As he approached the bend, a pair of headlights appeared over the grassy berm. The car was moving so fast Fisher barely had time to dive headfirst into the weeds at the bottom of the ditch. Then the car was gone, its engine fading.

Tires screeched. He heard the clunk of a transmission being shifted, then the unmistakable whir of an engine in reverse. Fisher didn’t bother looking, he simply got up and ran.

11

He didn’t have time to think, to entertain the only question that popped into his head: How did they find me? He only had time to react. His mind switched over to evasion-and-escape mode.

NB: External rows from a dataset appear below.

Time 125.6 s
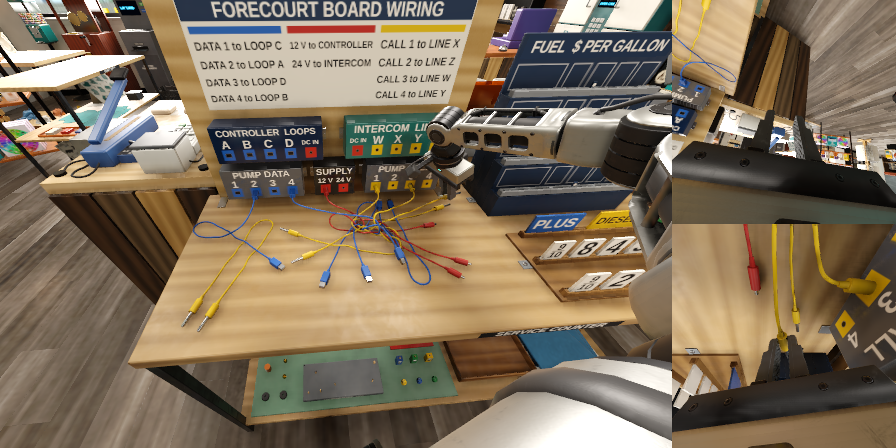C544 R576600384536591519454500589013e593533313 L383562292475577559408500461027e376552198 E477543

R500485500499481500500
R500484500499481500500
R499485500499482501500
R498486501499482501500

He sprinted down the ditch, around the bend, then up the slope, across the road into the opposite ditch, and then through a hedgerow bordering a farmer’s field. Now on even ground — the field had not yet been tilled — he picked up speed, running southeast in the general direction of Vianden; the road back to town was to his right, a hundred yards away.

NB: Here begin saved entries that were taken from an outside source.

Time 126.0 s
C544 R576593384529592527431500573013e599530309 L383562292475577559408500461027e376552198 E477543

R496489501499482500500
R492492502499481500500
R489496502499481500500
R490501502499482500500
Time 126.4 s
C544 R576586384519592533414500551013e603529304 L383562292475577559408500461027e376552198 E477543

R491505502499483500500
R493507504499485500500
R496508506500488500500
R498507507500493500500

He covered the quarter-mile field in just over a minute. He was almost to the far tree line. Come on, come on… If it was Hansen and his team, they would be in two cars. Do your job… He glanced over his shoulder and saw a dark sedan turning onto the Vianden road. A figure was leaning out the driver’s-side rear window, panning a handheld spotlight over the ditch and the field beyond. Fisher slowed his pace ever so slightly, and as he closed to within twenty feet of the tree line, the spotlight pinned him. A moment later he was in the trees. He ran for another twenty feet and stopped to catch his breath. He checked the OPSAT, pulled up the area map. This stand of trees was merely a border between two fields. If the sedan kept going, after another five hundred feet the road would curve again, coming within twenty feet of the next field over. If the team was going to try to flush him, that was where they would start. He had a hunch about the other car, but only time would tell if he was correct.

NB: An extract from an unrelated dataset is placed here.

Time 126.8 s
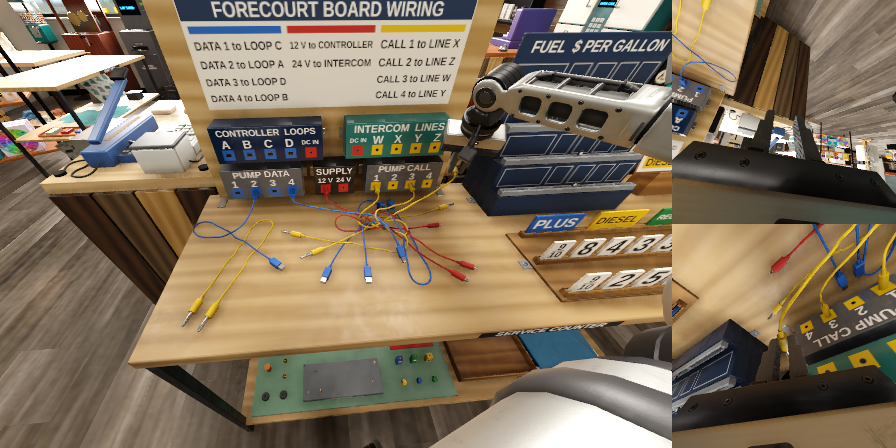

He took off running again, heading due east. The trees gave way to a strip of open ground, then another hedgerow; Fisher pushed through this and into the next field and kept running. To his left, across two more fields, Fisher could see a pair of headlights heading east down the bridge road. Though he couldn’t make out the model, it was similar to the first car. Hansen was learning. Rather than going “all in” and sending all his troops on a foot chase, he’d split his forces and hedged his bets in case Fisher decided to double back — which was exactly what he’d done. With team members probably in the trees behind him and the second sedan on the bridge road to act as a blocking force, they had him in a nicely designed pincer movement. Unfortunately, nicely designed wasn’t going to be good enough. He hoped.

He kept running due east. The car on the bridge road had spotted him but hadn’t stopped, acting instead as forward observer for the flushing team. The next hedgerow came into view. The field beyond was rectangular and separated from the road by a narrow wedge of trees. When Fisher was fifty feet from the hedgerow, the sedan disappeared behind the trees. He veered left and put everything he had into a full sprint, covering the distance to the road in thirty seconds. He slid headfirst into the ditch, crawled up the other side, and stopped a few feet short of the shoulder. The sedan was still moving east, negotiating a slight incline. As its taillights disappeared over the top, Fisher stood up, ran across the road and into the trees beyond. Another short sprint brought him within sight of the southern wall of Ernsdorff’s property. He turned right-east-and kept going until the trees to his right thinned out slightly. He stopped and dropped flat. A few moments later the sedan came speeding back west. Having reached the eastern edge of the wedge and realized Fisher had not kept to his course; they’d doubled back. They would search the wedge of trees first, then the ditches, and only then would they realize he’d taken to the larger forest — thousands of acres’ worth.